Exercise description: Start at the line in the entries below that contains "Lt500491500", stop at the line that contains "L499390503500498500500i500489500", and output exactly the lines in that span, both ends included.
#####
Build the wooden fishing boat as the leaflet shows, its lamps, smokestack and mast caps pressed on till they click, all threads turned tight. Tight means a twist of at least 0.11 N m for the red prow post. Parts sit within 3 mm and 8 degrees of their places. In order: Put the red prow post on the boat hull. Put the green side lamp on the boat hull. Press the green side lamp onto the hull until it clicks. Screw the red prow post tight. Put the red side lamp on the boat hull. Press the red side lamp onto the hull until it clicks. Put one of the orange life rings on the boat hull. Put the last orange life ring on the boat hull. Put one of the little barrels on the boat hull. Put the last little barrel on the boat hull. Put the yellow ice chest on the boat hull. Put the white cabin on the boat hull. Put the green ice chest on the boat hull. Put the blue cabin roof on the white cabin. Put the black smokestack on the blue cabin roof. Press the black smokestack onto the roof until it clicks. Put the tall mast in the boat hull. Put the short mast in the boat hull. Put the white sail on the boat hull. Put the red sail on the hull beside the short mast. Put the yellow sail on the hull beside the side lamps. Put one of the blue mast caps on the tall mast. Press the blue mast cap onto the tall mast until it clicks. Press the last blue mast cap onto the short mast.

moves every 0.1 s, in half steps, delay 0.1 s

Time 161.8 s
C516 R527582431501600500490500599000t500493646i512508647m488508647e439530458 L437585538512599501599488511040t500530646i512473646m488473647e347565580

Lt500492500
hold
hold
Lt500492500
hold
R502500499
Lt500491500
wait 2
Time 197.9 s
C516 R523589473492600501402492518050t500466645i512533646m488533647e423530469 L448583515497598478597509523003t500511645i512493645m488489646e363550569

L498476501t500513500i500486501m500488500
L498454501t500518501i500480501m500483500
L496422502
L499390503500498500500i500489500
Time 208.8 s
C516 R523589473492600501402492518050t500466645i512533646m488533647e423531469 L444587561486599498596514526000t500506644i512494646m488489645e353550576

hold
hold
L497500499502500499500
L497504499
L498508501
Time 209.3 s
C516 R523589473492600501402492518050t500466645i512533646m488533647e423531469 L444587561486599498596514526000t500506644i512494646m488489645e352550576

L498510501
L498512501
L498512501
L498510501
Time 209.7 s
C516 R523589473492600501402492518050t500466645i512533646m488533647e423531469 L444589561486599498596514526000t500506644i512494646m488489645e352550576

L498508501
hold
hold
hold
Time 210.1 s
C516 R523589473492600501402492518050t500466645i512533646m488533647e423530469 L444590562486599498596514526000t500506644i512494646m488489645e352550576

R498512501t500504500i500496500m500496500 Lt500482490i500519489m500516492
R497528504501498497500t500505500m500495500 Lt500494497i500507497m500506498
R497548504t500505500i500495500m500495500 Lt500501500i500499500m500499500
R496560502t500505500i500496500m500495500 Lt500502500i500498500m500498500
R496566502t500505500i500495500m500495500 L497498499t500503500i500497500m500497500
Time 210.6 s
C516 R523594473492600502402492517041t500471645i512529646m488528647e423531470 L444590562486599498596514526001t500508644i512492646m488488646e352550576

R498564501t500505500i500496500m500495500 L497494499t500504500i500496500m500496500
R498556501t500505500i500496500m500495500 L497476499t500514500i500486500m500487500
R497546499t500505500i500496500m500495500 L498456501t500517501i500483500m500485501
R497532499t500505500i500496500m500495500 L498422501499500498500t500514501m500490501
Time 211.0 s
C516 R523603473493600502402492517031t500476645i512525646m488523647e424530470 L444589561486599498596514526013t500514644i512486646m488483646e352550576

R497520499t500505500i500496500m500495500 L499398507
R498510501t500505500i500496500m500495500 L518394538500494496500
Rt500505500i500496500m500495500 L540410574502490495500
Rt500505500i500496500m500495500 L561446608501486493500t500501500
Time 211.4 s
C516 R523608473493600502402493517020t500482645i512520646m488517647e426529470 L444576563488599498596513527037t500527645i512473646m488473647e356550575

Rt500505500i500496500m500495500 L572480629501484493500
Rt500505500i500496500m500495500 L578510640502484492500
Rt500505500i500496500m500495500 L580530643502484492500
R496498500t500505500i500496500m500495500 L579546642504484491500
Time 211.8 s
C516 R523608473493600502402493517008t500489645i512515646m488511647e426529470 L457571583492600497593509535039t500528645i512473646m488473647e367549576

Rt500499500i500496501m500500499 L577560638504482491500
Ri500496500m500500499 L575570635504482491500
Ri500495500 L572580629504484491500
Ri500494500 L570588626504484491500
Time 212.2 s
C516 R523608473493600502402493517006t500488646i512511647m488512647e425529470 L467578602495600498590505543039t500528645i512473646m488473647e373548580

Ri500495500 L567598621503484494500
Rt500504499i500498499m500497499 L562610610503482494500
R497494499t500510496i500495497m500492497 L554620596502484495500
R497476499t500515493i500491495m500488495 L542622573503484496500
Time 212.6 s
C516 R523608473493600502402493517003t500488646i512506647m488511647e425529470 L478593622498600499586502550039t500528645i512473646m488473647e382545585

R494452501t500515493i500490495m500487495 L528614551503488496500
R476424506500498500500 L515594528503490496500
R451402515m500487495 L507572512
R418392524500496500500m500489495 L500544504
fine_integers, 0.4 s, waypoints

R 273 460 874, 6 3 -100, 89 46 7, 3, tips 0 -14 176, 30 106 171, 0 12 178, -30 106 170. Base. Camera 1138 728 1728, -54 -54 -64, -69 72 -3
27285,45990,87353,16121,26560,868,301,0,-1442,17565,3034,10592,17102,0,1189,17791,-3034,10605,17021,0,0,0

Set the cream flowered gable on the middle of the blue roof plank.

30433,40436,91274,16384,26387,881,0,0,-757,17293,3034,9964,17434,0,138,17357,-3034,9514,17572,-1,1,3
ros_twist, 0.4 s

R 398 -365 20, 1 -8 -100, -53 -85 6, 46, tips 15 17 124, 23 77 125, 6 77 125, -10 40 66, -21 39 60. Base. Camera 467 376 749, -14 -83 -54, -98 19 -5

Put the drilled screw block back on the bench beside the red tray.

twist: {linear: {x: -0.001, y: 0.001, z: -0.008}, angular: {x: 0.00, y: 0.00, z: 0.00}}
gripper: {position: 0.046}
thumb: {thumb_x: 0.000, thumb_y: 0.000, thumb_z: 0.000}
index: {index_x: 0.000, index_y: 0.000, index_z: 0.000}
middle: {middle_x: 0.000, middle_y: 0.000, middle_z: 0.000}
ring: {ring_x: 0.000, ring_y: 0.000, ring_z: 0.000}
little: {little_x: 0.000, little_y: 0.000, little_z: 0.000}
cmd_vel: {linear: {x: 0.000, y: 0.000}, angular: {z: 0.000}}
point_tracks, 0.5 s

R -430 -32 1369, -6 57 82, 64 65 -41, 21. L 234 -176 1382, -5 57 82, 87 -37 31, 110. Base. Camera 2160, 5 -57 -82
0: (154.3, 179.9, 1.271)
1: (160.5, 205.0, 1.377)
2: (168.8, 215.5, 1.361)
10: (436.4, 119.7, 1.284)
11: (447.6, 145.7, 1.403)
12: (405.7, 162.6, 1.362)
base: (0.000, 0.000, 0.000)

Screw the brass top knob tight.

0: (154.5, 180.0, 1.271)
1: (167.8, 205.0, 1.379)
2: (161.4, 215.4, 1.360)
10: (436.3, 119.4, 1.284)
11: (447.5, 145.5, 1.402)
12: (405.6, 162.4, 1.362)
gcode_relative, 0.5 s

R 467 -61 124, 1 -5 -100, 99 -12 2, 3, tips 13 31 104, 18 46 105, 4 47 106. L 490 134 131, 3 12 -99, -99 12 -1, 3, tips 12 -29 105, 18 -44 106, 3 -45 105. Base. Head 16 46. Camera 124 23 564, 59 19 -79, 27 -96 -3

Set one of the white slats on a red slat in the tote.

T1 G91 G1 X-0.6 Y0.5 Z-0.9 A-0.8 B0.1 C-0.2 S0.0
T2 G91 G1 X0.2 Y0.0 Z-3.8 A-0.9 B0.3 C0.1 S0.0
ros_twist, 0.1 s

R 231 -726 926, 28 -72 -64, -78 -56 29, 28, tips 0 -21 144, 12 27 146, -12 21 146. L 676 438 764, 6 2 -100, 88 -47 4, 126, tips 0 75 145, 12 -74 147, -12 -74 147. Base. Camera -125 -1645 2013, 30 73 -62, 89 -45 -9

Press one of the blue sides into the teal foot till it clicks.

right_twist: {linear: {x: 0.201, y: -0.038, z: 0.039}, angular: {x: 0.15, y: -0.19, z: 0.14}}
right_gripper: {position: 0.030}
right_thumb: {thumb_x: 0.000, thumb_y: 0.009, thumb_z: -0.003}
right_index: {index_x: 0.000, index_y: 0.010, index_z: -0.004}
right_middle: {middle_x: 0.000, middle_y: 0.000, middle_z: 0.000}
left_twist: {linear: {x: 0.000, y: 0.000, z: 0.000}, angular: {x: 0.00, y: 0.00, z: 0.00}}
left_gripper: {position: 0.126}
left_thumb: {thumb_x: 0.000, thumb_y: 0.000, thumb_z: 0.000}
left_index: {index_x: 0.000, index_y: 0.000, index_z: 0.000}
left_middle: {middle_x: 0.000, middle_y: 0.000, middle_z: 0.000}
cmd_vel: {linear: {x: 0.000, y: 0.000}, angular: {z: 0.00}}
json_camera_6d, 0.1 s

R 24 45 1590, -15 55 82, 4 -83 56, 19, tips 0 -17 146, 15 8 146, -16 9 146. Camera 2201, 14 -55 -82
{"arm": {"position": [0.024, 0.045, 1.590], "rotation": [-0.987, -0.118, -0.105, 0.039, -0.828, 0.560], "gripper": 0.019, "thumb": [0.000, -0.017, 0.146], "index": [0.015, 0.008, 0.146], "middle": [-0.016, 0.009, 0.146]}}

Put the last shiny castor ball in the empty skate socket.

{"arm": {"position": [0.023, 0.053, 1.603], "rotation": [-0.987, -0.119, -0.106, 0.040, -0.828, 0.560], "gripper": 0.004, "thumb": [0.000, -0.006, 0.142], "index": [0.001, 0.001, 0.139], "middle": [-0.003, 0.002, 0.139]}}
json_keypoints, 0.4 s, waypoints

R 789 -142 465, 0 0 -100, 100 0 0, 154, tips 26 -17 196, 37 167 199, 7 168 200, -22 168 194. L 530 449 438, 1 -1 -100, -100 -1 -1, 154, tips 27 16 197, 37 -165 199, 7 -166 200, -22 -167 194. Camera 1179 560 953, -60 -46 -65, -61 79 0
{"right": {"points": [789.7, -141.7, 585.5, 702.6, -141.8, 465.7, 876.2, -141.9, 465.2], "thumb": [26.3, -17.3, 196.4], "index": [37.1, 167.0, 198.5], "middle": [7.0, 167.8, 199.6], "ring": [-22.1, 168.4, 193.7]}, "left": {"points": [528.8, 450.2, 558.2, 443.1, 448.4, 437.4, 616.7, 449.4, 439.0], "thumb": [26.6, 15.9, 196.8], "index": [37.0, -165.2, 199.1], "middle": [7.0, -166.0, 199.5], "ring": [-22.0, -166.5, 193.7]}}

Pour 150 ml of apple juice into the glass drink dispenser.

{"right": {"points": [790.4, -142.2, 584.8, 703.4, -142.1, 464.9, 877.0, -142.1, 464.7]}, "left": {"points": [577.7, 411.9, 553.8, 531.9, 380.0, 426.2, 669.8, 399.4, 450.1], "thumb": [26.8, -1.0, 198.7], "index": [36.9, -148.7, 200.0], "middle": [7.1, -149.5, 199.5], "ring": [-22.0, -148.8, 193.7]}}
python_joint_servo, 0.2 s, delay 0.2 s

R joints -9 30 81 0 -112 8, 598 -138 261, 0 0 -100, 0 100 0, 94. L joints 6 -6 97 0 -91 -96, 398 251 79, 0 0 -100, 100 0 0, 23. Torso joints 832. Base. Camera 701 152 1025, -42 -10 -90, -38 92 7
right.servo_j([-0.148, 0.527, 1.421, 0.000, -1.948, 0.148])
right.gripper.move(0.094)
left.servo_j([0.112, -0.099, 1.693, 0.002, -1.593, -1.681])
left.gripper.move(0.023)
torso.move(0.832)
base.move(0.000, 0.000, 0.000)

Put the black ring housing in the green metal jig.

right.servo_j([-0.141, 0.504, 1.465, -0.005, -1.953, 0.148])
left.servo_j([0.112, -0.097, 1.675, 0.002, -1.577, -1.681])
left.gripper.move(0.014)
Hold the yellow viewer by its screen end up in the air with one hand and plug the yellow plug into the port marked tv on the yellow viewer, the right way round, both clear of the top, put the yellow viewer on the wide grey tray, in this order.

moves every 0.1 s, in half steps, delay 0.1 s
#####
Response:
Lt500491500
wait 2
Time 197.9 s
C516 R523589473492600501402492518050t500466645i512533646m488533647e423530469 L448583515497598478597509523003t500511645i512493645m488489646e363550569

L498476501t500513500i500486501m500488500
L498454501t500518501i500480501m500483500
L496422502
L499390503500498500500i500489500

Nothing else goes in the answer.